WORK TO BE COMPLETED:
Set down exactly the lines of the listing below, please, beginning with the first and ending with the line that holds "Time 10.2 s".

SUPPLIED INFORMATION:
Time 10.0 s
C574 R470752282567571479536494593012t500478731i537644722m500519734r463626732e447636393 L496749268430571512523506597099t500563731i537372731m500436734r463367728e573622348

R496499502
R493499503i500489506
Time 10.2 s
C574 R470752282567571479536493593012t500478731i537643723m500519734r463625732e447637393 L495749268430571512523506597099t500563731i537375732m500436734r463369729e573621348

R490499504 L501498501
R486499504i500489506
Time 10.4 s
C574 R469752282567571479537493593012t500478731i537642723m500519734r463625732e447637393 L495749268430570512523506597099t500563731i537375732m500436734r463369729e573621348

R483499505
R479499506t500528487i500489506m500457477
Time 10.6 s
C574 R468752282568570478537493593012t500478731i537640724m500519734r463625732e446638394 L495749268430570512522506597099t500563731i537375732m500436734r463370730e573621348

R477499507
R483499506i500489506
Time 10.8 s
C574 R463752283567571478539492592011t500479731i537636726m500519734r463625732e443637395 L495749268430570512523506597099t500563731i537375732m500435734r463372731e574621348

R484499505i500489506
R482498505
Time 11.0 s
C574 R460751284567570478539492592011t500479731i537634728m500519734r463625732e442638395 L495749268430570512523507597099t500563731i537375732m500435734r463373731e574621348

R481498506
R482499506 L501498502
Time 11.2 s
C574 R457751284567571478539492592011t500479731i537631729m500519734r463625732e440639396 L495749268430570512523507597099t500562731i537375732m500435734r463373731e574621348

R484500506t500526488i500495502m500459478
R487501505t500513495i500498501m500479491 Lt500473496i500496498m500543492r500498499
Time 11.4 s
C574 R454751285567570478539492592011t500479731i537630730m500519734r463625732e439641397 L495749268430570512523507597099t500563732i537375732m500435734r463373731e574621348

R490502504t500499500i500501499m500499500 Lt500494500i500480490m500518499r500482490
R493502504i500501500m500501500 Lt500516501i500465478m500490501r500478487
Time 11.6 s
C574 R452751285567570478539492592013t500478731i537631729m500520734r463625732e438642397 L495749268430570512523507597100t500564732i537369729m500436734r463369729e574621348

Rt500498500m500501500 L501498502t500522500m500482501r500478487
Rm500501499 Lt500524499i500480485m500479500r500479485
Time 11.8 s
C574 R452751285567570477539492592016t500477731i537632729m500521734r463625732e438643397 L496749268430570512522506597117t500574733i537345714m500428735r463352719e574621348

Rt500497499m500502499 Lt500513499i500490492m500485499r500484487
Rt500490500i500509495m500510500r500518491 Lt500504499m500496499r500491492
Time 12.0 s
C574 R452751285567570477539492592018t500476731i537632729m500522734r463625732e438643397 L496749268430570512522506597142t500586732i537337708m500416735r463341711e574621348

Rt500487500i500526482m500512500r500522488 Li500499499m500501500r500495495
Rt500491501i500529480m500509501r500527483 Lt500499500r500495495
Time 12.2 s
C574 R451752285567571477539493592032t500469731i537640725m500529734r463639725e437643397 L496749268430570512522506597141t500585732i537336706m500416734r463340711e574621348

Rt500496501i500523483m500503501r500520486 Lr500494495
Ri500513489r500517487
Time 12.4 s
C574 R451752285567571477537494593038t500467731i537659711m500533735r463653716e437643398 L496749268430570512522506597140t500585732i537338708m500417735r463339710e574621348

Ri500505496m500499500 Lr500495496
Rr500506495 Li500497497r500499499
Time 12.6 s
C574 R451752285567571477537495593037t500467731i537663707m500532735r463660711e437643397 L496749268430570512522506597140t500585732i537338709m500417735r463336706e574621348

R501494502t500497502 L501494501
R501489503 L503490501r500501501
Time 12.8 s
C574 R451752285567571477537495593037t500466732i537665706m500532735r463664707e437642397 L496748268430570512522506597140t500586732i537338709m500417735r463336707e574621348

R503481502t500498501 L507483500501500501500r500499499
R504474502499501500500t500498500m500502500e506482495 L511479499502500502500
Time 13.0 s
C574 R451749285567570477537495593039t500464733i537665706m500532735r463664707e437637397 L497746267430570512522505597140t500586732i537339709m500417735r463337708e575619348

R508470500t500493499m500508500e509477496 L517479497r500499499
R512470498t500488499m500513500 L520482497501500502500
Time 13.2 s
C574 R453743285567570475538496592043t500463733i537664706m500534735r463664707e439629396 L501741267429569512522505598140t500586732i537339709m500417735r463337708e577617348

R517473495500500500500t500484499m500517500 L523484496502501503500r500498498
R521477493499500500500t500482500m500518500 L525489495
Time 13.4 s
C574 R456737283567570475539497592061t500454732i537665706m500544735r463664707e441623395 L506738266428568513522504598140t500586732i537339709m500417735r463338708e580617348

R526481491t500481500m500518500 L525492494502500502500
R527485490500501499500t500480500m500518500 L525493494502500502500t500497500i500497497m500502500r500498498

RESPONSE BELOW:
Time 10.0 s
C574 R470752282567571479536494593012t500478731i537644722m500519734r463626732e447636393 L496749268430571512523506597099t500563731i537372731m500436734r463367728e573622348

R496499502
R493499503i500489506
Time 10.2 s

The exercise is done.